By Tim Sandle     Oct 24, 2015 in Environment
During the 1950s, it has been revealed, the Idaho Fish and Game Department relocated trapped beavers by throwing them from aircraft.
The practice isn't quite as cruel as it sounds for the beavers were equipped with parachutes, Mashable reports. Beavers that became trapped or were deemed to be in the wrong location were collected up and put into a box. The box was later placed into a light aircraft. A box containing a beaver was then fitted with a small parachute, and when the aircraft was flying over a desired area, individual beavers were hurled out of the plane close to a river or stream.

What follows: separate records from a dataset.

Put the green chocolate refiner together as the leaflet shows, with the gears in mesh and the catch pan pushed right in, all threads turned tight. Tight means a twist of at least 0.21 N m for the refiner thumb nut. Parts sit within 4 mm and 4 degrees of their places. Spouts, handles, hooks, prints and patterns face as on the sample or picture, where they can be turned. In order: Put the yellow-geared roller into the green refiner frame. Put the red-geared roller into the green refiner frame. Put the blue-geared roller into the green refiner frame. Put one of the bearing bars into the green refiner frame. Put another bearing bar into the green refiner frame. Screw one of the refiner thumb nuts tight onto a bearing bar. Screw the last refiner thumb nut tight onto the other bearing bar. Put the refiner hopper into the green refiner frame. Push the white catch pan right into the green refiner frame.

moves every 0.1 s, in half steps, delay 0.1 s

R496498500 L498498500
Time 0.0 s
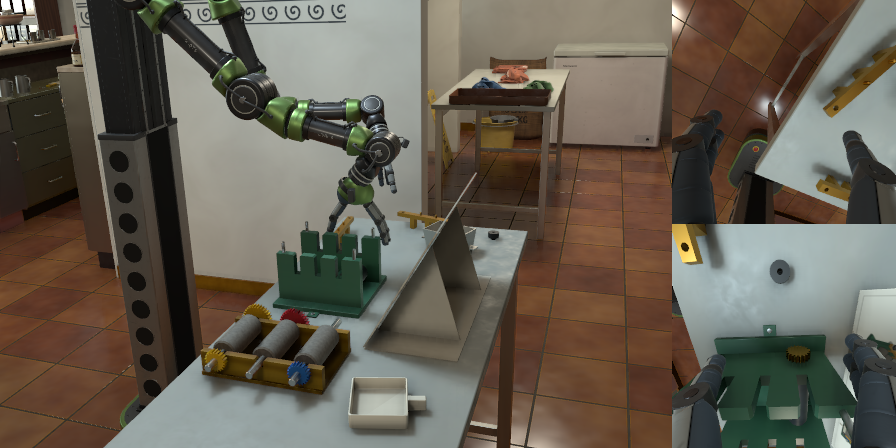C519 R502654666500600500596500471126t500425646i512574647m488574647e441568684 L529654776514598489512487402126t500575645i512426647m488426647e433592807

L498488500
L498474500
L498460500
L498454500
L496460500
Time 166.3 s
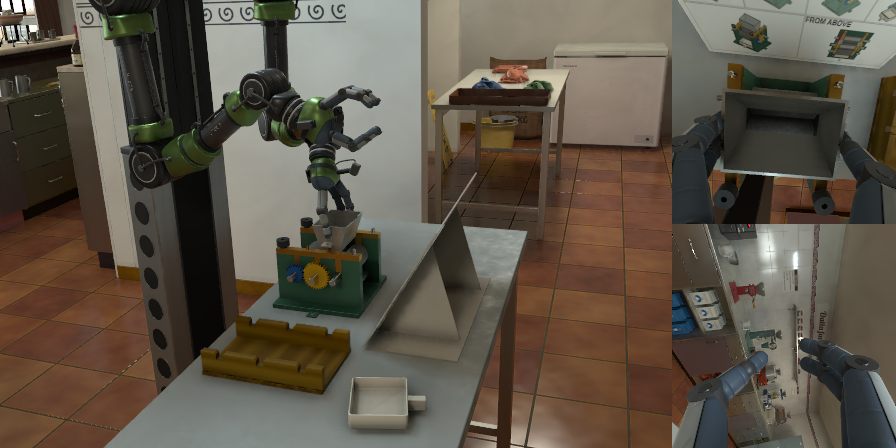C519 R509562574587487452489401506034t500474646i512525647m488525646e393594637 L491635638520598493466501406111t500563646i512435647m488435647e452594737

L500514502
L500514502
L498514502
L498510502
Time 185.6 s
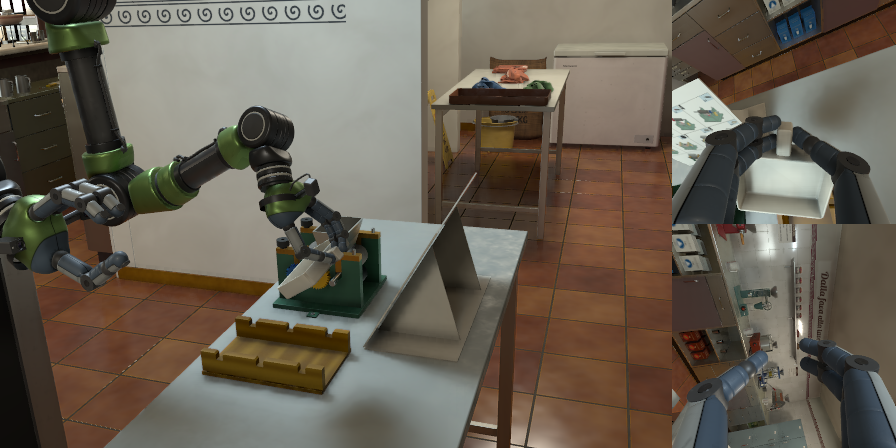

This has come to light from an archive video released by the Idaho Fish and Game Department. The video was thought lost and it was only recently uncovered by an historian named Sharon Clark, who was trying to find out if the parachuting beaver practice really took place. The video was mislabeled, making it hard to track down. The video has since been digitized and made available.
The video is titled Fur the Future. The practice extended beyond beavers and included muskrats and marten. Most of the droppings took place within the region of the Frank Church River of No Return Wilderness.
The video is shown below, with the beaver throwing coming in around the seven minute mark:
The practice was undertaken as a solution to beaver overpopulation in some areas.It is thought that the beavers survived the experience; although the practice was not continued for a long period of time.